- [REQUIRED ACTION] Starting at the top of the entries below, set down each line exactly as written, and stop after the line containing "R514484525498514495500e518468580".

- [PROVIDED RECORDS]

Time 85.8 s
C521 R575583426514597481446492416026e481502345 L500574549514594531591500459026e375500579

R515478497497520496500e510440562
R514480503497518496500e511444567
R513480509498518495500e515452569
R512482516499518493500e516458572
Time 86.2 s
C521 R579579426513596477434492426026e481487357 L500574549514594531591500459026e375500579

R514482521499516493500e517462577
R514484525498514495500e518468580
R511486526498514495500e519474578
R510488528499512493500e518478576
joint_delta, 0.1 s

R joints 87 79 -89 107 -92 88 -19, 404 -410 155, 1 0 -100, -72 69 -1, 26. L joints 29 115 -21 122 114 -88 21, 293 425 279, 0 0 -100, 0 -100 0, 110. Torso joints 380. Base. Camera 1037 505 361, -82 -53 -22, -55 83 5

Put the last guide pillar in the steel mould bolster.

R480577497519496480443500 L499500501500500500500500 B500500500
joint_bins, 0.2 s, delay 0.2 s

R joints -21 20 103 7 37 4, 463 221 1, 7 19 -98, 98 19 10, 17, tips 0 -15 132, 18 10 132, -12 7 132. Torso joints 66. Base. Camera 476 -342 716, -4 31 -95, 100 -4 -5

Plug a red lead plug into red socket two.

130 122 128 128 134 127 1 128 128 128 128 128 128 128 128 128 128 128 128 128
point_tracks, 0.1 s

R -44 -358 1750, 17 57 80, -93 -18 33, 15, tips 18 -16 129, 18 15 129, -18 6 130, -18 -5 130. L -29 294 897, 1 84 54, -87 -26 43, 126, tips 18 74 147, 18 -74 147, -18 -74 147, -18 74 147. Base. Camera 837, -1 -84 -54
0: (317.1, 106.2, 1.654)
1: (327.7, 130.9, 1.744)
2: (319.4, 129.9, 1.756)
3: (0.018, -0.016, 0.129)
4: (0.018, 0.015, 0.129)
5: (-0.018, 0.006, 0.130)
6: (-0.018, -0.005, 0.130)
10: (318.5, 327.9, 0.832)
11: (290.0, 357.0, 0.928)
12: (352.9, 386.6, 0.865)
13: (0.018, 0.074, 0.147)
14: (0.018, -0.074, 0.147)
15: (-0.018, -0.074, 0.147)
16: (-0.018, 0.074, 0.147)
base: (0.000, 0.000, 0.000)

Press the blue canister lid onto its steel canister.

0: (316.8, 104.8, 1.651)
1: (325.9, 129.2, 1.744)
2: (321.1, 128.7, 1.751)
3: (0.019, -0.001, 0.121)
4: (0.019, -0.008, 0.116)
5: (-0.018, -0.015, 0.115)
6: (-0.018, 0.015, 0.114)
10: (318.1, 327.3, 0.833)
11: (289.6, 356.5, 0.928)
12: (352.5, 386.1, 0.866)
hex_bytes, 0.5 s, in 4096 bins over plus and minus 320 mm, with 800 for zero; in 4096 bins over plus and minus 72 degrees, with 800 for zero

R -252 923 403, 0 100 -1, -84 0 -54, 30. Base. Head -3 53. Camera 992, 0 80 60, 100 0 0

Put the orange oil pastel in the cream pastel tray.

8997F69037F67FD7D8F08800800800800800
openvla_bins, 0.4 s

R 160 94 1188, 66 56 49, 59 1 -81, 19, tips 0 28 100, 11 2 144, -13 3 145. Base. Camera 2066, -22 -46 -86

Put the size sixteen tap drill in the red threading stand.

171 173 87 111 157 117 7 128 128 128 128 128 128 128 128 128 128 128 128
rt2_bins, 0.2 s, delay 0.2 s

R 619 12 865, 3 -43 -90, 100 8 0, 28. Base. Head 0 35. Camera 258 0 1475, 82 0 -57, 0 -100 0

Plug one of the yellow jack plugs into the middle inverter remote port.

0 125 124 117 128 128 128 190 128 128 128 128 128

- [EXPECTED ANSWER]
Time 85.8 s
C521 R575583426514597481446492416026e481502345 L500574549514594531591500459026e375500579

R515478497497520496500e510440562
R514480503497518496500e511444567
R513480509498518495500e515452569
R512482516499518493500e516458572
Time 86.2 s
C521 R579579426513596477434492426026e481487357 L500574549514594531591500459026e375500579

R514482521499516493500e517462577
R514484525498514495500e518468580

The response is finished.